Димка отодвинул свою тарелку.

– Нужно действовать сейчас, – сказал он. – Вопрос о преемнике решится в ближайшие несколько часов.

Наталья кивнула в знак согласия.

– Все дело в том, кто будет председательствовать на следующем заседании Политбюро, – заметила она.

Димка подумал, что она права. В Советском Союзе именно так и происходило. Как только один претендент вырывался вперед, никто не поставит на другую лошадь в гонке.

Михаил Горбачев был вторым секретарем и поэтому официально считался заместителем руководителя. Однако его назначение на этот пост оспаривала старая гвардия, которая хотела поставить московского партийного босса, семидесятилетнего Виктора Гришина, который не относился к числу реформаторов. Горбачев победил в гонке, получив на один голос больше.

Димка и Наталья встали из-за стола и пошли в спальню, чтобы не обсуждать это перед детьми. Димка стоял у окна, глядя на московские огни, а Наталья сидела на краю кровати. Времени у них было немного.

– Сейчас, когда Черненко не стало, – сказал Димка, – в Политбюро ровно десять членов, включая Горбачева и Гришина. – Это был узкий внутренний круг советской власти. – По моим подсчетам, они делятся пополам: у Горбачева четыре сторонника и у Гришина столько же.

– Но они не все в городе, – заметила Наталья. – Двое из людей Гришина отсутствуют: Гербицкий в Соединенных Штатах, а Кунаев у себя дома в Казахстане, откуда сюда пять часов лету.

– И один из людей Горбачева: Воротников в Югославии.

– Пока у нас большинство из трех человек против двух – на ближайшие несколько часов.

– Горбачев должен созвать заседание членов Политбюро сегодня вечером. Я предложу, чтобы он сказал: мол, это для организации похорон. Созвав заседание, он может председательствовать на нем. А раз так, то автоматически он председательствует на всех последующих заседаниях и становится лидером.

Наталья нахмурилась:

– Ты прав, но мне бы хотелось закрепить это. Нельзя допустить, чтобы отсутствующие прилетели завтра и заявили, что все нужно обсудить снова, потому что они не были здесь.

Димка задумался.

– Не знаю, что еще мы можем сделать, – сказал он.

Потом Димка позвонил Горбачеву домой. Тот уже знал, что Черненко мертв, – он также имел своих информаторов. Он согласился с Димкой, что должен созвать заседание немедленно.

Димка и Наталья надели зимние пальто и теплые ботинки и поехали в Кремль.

Часом позже самые влиятельные люди в Советском Союзе собирались в комнате Президиума. Димка все еще беспокоился.
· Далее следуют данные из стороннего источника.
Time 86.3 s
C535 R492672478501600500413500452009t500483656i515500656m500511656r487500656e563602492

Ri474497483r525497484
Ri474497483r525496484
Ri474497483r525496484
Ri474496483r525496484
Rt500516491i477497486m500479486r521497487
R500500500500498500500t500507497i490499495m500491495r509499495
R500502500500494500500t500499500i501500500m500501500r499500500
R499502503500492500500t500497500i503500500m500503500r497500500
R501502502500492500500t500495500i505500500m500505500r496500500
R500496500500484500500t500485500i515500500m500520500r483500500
Группе Горбачева нужно было изловчиться так, чтобы решение о лидерстве Горбачева было окончательным.

Перед началом заседания Горбачев поразил всех неожиданным ходом. Он подошел к своему сопернику и официально предложил:

– Виктор Васильевич, не хотели бы вы председательствовать на заседании?

Димка, стоявший достаточно близко, чтобы слышать это, поразился. Что делает Горбачев – признает поражение?

Но Наталья, стоящая радом с Димкой, ликующе улыбалась.

– Блестяще! – негромко сказала она. – Если Гришина предложат председателем, другие все равно забаллотируют его. Это липовое предложение, коробка без подарка.

Гришин на мгновение задумался и, очевидно, пришел к тому же выводу.

– Нет, – сказал он, – вам нужно председательствовать.

И тогда Димка осознал с радостным чувством: Горбачев захлопнул западню. Сейчас, когда Гришин отказался, ему было бы трудно изменить свое решение и потребовать председательства завтра, когда прибудут его сторонники. Любое предложение избрать Гришина председателем встретит возражение, что он уже отклонил такое предложение. А если он будет оспаривать этот довод, то дискредитирует себя непоследовательностью.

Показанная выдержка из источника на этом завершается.